The Globe is not identifying the sources because of concern about their safety online.

The young man moved away after high school, losing touch with the Auchterlonies, but noticed the brothers’ Instagram pages had become increasingly politicized in the last few years, and focused on guns, shooting and wearing camouflage – to the extent that he found it concerning. (Mathew’s Instagram page was deleted sometime prior to his being named a suspect.)

He in fact worried the brothers might do something drastic and violent. The thought they might become involved in a shooting once crossed his mind.

Mr. Henry also recalled seeing photos of the brothers in tactical gear. They often “dressed in camo,” adding they “liked blowing stuff up. That was their big interest.”

Isaac’s Instagram page shows a certificate for pre-reservist military training, but the brothers do not appear to have received formal training beyond this. Captain Amber Lawson, public affairs officer with the Cadets and the Junior Canadian Rangers, confirmed Sunday that there are no records indicating the Auchterlonie brothers were cadets.

Sometime after graduation, the brothers began drifting away from friends, becoming increasingly isolated, Mr. Henry and several other friends of theirs recalled. Mr. Henry said he hadn’t spoken to either brother in a few years. “Something had to have happened to have made them do something like this. They were really good kids,” he said, adding that he had a hard time wrapping his head around what happened last week.

“The motive behind the armed robbery and subsequent exchange of gunfire with police has not yet been determined,” Corporal Alex Bérubé of the RCMP said at a news conference on Saturday.

Police have said officers, including members of the Greater Victoria Emergency Response Team, were first called around 11 a.m. on Tuesday to a report that armed men had entered a BMO branch at the corner of Shelbourne and Pear streets. The shooting started as the suspects exited the bank.

It’s not clear who shot first, but as many as 50 rounds were fired, according to multiple witnesses.
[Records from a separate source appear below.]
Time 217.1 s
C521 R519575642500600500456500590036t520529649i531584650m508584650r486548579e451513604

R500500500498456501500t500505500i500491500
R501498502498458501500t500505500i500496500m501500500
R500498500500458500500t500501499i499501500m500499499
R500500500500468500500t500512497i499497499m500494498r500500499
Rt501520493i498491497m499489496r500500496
Police have said the investigation has so far determined that the Auchterlonie brothers are the only two suspects in the botched heist.

Police found – and later safely detonated – explosives in the brothers’ car, a white ‘92 Toyota Camry with black racing stripes.

Neither had a criminal record, police clarified Saturday, and neither was known to them.

Cpl. Bérubé said the brothers were identified Friday by the BC Coroners Service. He said police had spoken to the family of the suspects and they are co-operating with the investigation.

On Sunday, police reopened the area around the BMO branch in Saanich.

The Saanich Police Association and Victoria City Police Union launched a GoFundMe campaign to raise money for the officers wounded in the shootout and their families. By Sunday evening, it had raised more than $124,000.